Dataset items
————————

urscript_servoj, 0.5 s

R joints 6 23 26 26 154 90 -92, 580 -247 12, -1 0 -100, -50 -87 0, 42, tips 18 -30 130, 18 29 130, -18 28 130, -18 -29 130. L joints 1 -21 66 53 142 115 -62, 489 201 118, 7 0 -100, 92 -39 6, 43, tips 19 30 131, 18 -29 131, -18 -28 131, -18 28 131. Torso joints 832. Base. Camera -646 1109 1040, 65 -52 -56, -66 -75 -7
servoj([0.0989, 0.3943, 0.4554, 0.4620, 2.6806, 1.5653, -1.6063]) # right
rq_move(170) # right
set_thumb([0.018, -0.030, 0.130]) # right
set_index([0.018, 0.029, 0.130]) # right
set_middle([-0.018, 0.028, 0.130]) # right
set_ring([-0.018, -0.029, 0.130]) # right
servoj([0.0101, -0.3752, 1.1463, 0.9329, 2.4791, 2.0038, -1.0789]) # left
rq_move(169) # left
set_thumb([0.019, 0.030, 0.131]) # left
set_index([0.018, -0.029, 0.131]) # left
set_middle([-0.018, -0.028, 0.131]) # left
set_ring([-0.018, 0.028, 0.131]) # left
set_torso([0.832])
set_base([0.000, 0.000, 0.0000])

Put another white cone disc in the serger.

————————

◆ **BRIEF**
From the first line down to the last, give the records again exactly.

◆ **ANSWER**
urscript_servoj, 0.5 s

R joints 6 23 26 26 154 90 -92, 580 -247 12, -1 0 -100, -50 -87 0, 42, tips 18 -30 130, 18 29 130, -18 28 130, -18 -29 130. L joints 1 -21 66 53 142 115 -62, 489 201 118, 7 0 -100, 92 -39 6, 43, tips 19 30 131, 18 -29 131, -18 -28 131, -18 28 131. Torso joints 832. Base. Camera -646 1109 1040, 65 -52 -56, -66 -75 -7
servoj([0.0989, 0.3943, 0.4554, 0.4620, 2.6806, 1.5653, -1.6063]) # right
rq_move(170) # right
set_thumb([0.018, -0.030, 0.130]) # right
set_index([0.018, 0.029, 0.130]) # right
set_middle([-0.018, 0.028, 0.130]) # right
set_ring([-0.018, -0.029, 0.130]) # right
servoj([0.0101, -0.3752, 1.1463, 0.9329, 2.4791, 2.0038, -1.0789]) # left
rq_move(169) # left
set_thumb([0.019, 0.030, 0.131]) # left
set_index([0.018, -0.029, 0.131]) # left
set_middle([-0.018, -0.028, 0.131]) # left
set_ring([-0.018, 0.028, 0.131]) # left
set_torso([0.832])
set_base([0.000, 0.000, 0.0000])

Put another white cone disc in the serger.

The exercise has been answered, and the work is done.